Пионерский гамбит 2 (СИ) - Фишер Саша
Только мисочки здесь были другие, не такие, как я помнил. В кафе-мороженом из моего детства это были такие вазочки на ножке. Они были еще как-то не очень прочно соединены, и чашка все время покачивалась. Маленький я боялся, что она не удержится и перевернется, и все мое мороженое окажется на полу.

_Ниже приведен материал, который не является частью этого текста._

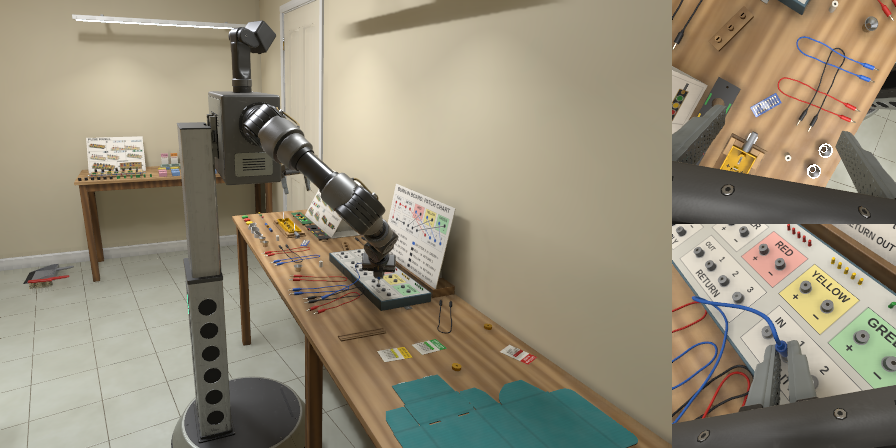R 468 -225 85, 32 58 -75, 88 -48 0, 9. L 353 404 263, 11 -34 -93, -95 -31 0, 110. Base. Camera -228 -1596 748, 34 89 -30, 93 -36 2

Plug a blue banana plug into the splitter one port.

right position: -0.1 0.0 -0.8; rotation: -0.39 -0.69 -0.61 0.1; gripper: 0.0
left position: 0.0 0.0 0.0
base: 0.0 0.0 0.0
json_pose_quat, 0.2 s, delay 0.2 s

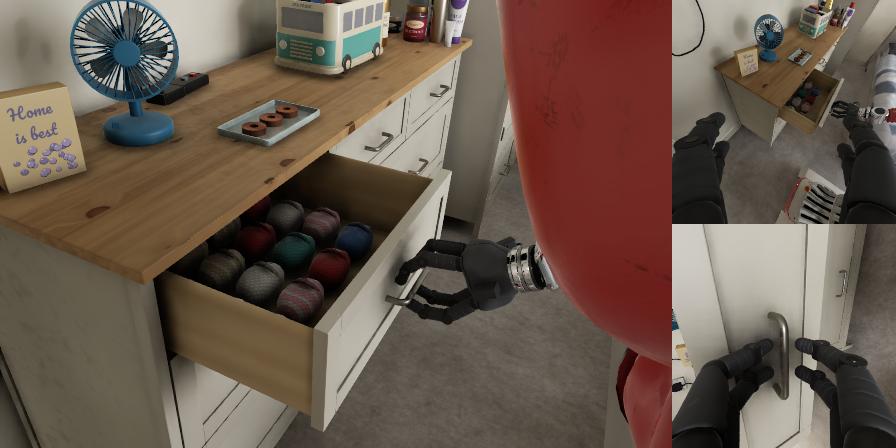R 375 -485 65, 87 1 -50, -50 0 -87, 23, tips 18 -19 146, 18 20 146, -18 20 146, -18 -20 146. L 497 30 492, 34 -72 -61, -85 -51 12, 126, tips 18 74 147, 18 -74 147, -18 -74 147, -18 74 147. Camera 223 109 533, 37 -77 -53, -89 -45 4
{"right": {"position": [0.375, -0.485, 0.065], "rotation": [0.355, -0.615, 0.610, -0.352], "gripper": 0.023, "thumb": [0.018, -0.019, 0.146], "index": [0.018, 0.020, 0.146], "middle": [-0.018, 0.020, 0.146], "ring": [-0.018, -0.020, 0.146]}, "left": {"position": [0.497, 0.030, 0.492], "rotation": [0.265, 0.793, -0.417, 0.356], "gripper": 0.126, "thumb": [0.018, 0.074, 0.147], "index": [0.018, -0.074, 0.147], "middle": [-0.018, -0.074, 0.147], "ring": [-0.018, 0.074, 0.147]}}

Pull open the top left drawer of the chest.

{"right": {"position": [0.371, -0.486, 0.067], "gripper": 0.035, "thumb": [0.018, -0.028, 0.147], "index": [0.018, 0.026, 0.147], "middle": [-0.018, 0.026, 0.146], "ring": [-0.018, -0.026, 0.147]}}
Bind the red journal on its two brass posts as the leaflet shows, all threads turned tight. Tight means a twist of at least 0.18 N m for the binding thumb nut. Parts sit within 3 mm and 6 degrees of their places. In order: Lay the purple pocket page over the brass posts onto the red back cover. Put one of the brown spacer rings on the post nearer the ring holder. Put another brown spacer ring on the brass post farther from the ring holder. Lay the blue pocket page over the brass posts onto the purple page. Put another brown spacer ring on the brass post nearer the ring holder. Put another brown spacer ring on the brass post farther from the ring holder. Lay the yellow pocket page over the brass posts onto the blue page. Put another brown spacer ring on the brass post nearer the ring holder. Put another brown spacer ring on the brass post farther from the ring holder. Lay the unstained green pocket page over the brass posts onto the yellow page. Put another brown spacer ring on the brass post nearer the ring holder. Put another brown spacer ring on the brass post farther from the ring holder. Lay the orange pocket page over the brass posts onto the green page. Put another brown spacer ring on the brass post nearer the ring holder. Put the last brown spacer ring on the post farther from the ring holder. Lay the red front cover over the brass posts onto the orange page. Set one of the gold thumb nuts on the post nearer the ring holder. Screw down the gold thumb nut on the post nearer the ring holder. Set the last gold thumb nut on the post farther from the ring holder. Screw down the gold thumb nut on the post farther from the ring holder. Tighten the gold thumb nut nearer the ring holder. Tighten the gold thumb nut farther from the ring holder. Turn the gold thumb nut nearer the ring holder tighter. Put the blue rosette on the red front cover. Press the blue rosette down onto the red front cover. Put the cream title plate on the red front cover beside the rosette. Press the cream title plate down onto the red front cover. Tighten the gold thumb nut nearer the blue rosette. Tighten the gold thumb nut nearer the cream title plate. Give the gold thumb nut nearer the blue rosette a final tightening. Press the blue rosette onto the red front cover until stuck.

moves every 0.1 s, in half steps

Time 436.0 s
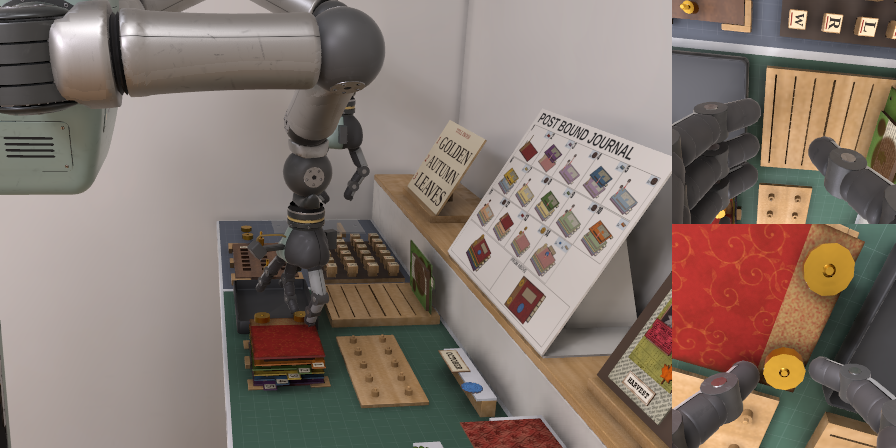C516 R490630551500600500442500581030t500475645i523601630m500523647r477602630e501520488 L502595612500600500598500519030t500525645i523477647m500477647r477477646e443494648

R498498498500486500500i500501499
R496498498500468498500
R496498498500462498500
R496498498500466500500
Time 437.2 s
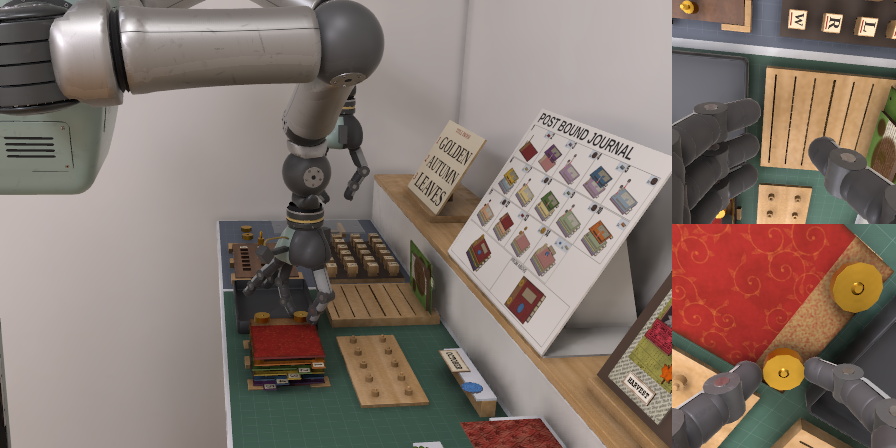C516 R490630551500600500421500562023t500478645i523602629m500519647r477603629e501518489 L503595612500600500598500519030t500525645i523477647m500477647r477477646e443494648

Поэтому я старался сожрать его как можно быстрее, простывал, а потом меня очень долго не водили в кафе. А здесь куски сладкого лакомства накладывали в металлические чашки на трех ножках. Тонкие, как будто из фольги. Пальцы сразу же замерзали, стоило взять эту мисочку в руку. Хотя, кажется, она называлась креманкой, а не мисочкой. Просто больше всего она по форме походила на миски для кошек и собак.
Неожиданно хорошая поездка все-таки получилась. Если бы еще я не заказал этот дурацкий мандариновый джем, то было бы практически идеально. Много плохого можно было сказать о Чемодакове, но вот что было реально неплохо, так это то, что он не крысился на меня всю поездку, щедро раскошелился на билеты и мороженое, шутил и вообще всем своим видом показывал, что это чуть ли не его собственная идея.
Даже странно как-то.
И фальшивости во всей этой жизнерадостности не ощущалось вот ни капельки.
— …а как он тогда ему залепил, а! — над верхней губой Марчукова белели усы от молочного коктейля, но его это, кажется, вообще ничуть не смущало. — Вернусь домой, пойду в секцию карате! Хочу вот так же — кия! Хэк! Хэк!
— Артур Георгиевич, это же вымысел все? — спросила Друпи. — Сейчас же не существует уже пиратов?
— Ну почему же? За границей все еще существуют, — Артур Георгиевич склонился к Друпи и приобнял ее за плечи. Как же все-таки меня подбешивала эта его манера, если честно… — В газетах писали, что пираты ограбили итальянский сухогруз, но только там никто из команды не выжил.
— А на советские корабли тоже нападают? — спросил Мамонов.
— Нет, на советские не нападают, — убежденно заявил воспитатель. — Пираты — они же как крысы. Нападают только на слабое.
— Если крысу загнать в угол — она на что угодно нападает, даже на льва! — Марчуков заглянул в опустевший стакан от молочного коктейля и вздохнул. — Мы когда крысу гоняли с дедом, она так на нас наскакивала, что страшно было… У меня даже шрам на руке остался до сих пор!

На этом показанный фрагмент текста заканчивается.